GILROY
– Students enrolled in Gilroy’s charter high school could be
housed in a new, permanent building as early as next fall. In a
plan that Gilroy Unified School District officials call
”
ambitious,
”
El Portal Leadership Academy will likely begin construction next
spring and complete the project during the summer months.
By Lori Stuenkel
GILROY – Students enrolled in Gilroy’s charter high school could be housed in a new, permanent building as early as next fall. In a plan that Gilroy Unified School District officials call “ambitious,” El Portal Leadership Academy will likely begin construction next spring and complete the project during the summer months.
“We were a little bit surprised to see how quickly they were moving to make the improvements, but we’re glad that they’re doing it,” said Jaime Rosso, GUSD trustee and board liaison to El Portal. “They’re pretty excited about getting their project off the ground.”
The school, presently located at 240 Swanston Lane on the north end of the South Valley Middle School campus, will construct a permanent building on a 2.5-acre parcel of GUSD land adjacent to Community Day School, at 275 I.O.O.F. Ave.
In passing Measure I under Proposition 39, GUSD is legally required to provide facilities for El Portal, which is run by the Mexican-American Community Services Agency. The district has already allocated bond funds for the project, Superintendent Edwin Diaz said. In its 25-year Facilities Master Plan, GUSD budgeted $1.5 million over three years to expand El Portal in 2004-06.
“I think it’s costing them a little bit more than that, so they’re going to have to supplement the construction costs,” Diaz said.
Diaz did not know the actual cost of the modular building.
El Portal Principal Noemi Garcia Reyes refused to comment for this story. Other MACSA officials did not return phone calls by deadline.
The 133 freshman and junior classes now occupy five permanent classrooms and four portables moved to the site from Eliot Elementary School. The new permanent facility will be a two-story modular building that is largely prefabricated and assembled on site, said Charlie Van Meter, GUSD’s director of facilities and maintenance operations.
The two-story building would have an initial capacity of 260 students with a final capacity of about 330 following the addition of two more classrooms. If the school fills each of its three class levels to capacity next year, it could have 240 students enrolled and a maximum of 320 students in 2006-07.

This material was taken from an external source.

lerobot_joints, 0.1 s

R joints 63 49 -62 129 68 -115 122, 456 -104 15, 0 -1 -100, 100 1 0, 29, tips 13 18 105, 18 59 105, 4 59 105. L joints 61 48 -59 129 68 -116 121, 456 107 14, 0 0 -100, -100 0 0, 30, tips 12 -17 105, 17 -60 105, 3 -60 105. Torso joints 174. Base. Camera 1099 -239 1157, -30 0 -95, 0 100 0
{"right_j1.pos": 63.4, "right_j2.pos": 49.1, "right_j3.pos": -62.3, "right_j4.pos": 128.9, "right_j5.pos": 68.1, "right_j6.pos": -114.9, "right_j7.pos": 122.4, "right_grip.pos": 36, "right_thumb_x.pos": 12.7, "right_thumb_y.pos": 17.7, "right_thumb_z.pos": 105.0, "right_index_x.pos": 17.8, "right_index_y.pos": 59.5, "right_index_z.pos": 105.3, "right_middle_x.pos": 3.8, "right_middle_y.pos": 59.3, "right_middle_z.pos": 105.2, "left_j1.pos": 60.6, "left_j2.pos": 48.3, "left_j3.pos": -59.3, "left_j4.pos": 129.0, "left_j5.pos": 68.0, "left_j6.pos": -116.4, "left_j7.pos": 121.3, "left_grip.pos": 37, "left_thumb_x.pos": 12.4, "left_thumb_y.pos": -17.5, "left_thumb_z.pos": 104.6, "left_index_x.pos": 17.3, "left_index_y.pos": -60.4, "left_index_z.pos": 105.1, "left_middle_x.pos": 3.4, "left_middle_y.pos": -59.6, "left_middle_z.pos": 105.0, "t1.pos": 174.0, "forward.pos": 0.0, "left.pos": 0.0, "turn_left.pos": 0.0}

“We’re providing them the district grounds to be able to build the facility, being that it’s servicing students from our community,” Rosso said.
GUSD is focusing on providing the classroom space because most future El Portal students are currently enrolled in Gilroy schools and are already housed by the district.
“The question is, ‘What if down the road El Portal no longer exists as a charter school?’ Then the class space we provided would have to refer back to the district,” Diaz said.
Representatives from El Portal will present their building plans to the school board during its facilities study session on Dec. 15., because the move will likely require GUSD to complete part of it’s facilities master plan sooner than anticipated.
“As we look at implementing our master plan, we can look at whether or not we would need to revise any of our current projects to accommodate their needs,” Diaz said.
The school is planning to break ground on the modular building in April and complete it by the start of school in late August.
“That’s why it’s a pretty ambitious time schedule, and that’s why we’re looking at it now,” Diaz said.
El Portal’s new location will require GUSD to build a new bus access road from the transportation depot at 8067 Swanston Lane to I.O.O.F. because it would block how buses currently access I.O.O.F.
District officials are working with city traffic engineers to develop a better way to route buses in and out of the depot.
“It’s just a disaster in there,” Van Meter said.
“And that will create a separation between the charter school and the rest of the South Valley campus,” Diaz said, which will make El Portal more independent.
Pushing forward the new bus access should not significantly impact the district’s master plan, Diaz said. Facilities staff are analyzing the impact of completing the project next year and will report during the facilities study session.
“It was in the master plan to do it all along, and what this will do is expedite it, and we will do it sooner,” Van Meter said.